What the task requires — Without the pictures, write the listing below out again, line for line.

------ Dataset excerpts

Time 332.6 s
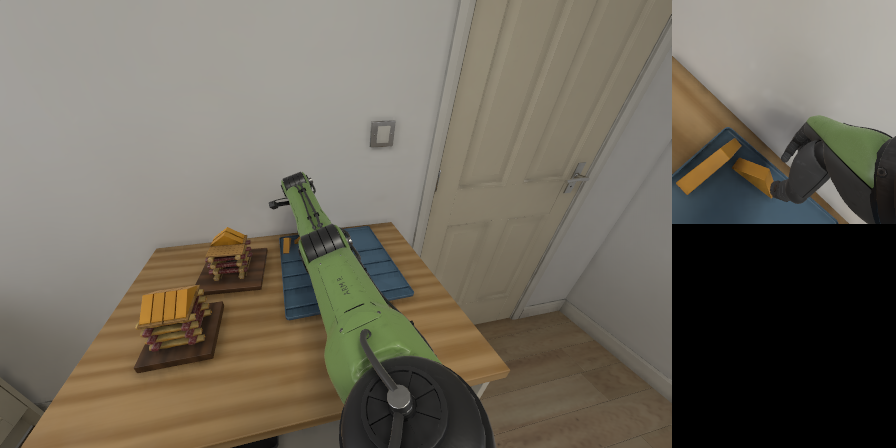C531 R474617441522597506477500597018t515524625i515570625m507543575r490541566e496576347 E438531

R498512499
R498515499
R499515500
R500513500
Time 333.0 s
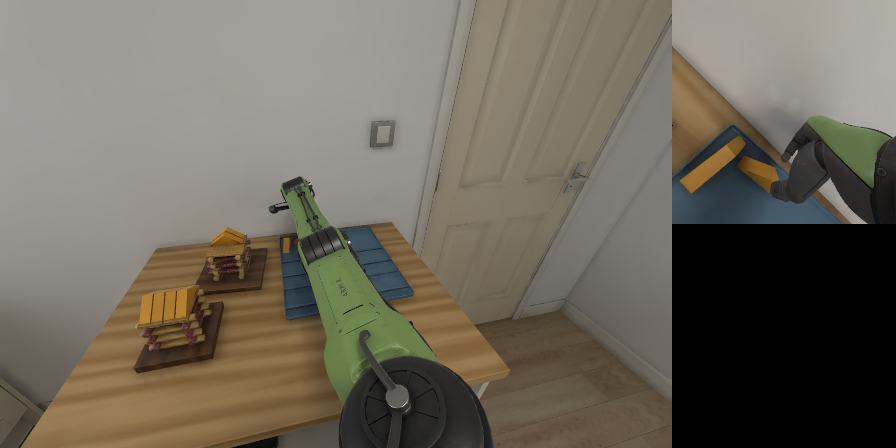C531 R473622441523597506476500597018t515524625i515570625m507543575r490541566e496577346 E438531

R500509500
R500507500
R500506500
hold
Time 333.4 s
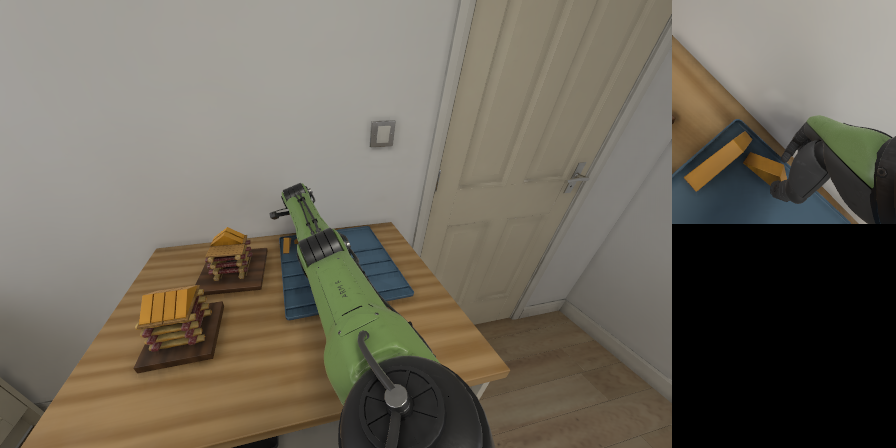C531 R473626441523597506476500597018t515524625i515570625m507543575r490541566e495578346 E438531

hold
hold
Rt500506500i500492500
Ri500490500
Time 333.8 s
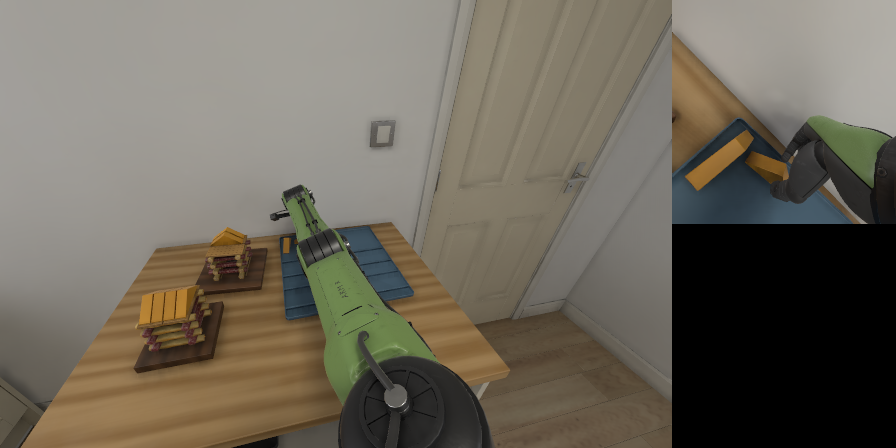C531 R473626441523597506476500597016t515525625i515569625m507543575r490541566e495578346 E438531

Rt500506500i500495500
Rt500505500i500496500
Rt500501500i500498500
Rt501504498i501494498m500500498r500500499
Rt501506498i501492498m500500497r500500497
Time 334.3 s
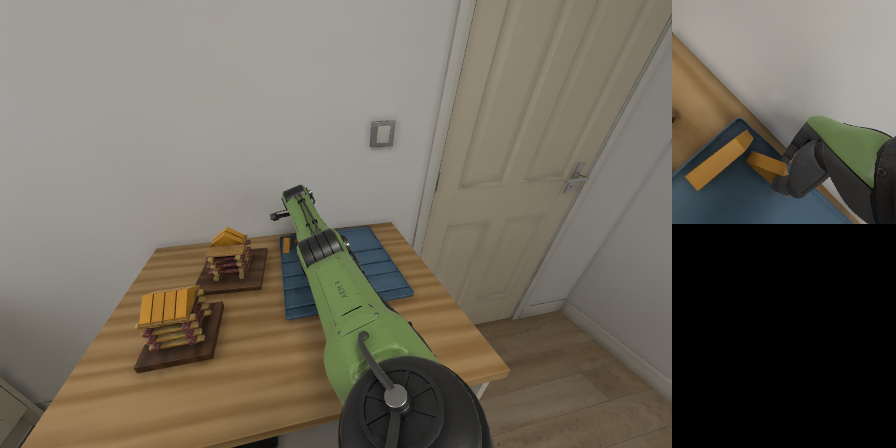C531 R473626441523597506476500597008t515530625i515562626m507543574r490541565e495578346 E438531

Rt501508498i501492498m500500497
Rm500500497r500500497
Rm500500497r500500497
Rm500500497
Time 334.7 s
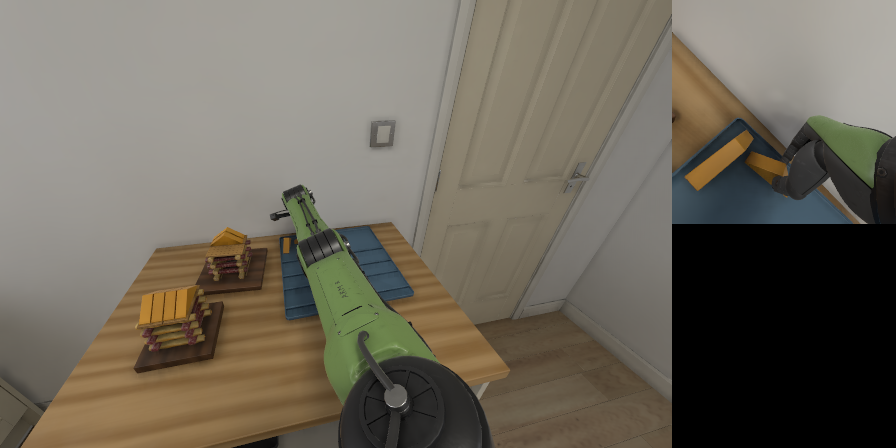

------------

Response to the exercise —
Time 332.6 s
C531 R474617441522597506477500597018t515524625i515570625m507543575r490541566e496576347 E438531

R498512499
R498515499
R499515500
R500513500
Time 333.0 s
C531 R473622441523597506476500597018t515524625i515570625m507543575r490541566e496577346 E438531

R500509500
R500507500
R500506500
hold
Time 333.4 s
C531 R473626441523597506476500597018t515524625i515570625m507543575r490541566e495578346 E438531

hold
hold
Rt500506500i500492500
Ri500490500
Time 333.8 s
C531 R473626441523597506476500597016t515525625i515569625m507543575r490541566e495578346 E438531

Rt500506500i500495500
Rt500505500i500496500
Rt500501500i500498500
Rt501504498i501494498m500500498r500500499
Rt501506498i501492498m500500497r500500497
Time 334.3 s
C531 R473626441523597506476500597008t515530625i515562626m507543574r490541565e495578346 E438531

Rt501508498i501492498m500500497
Rm500500497r500500497
Rm500500497r500500497
Rm500500497
Time 334.7 s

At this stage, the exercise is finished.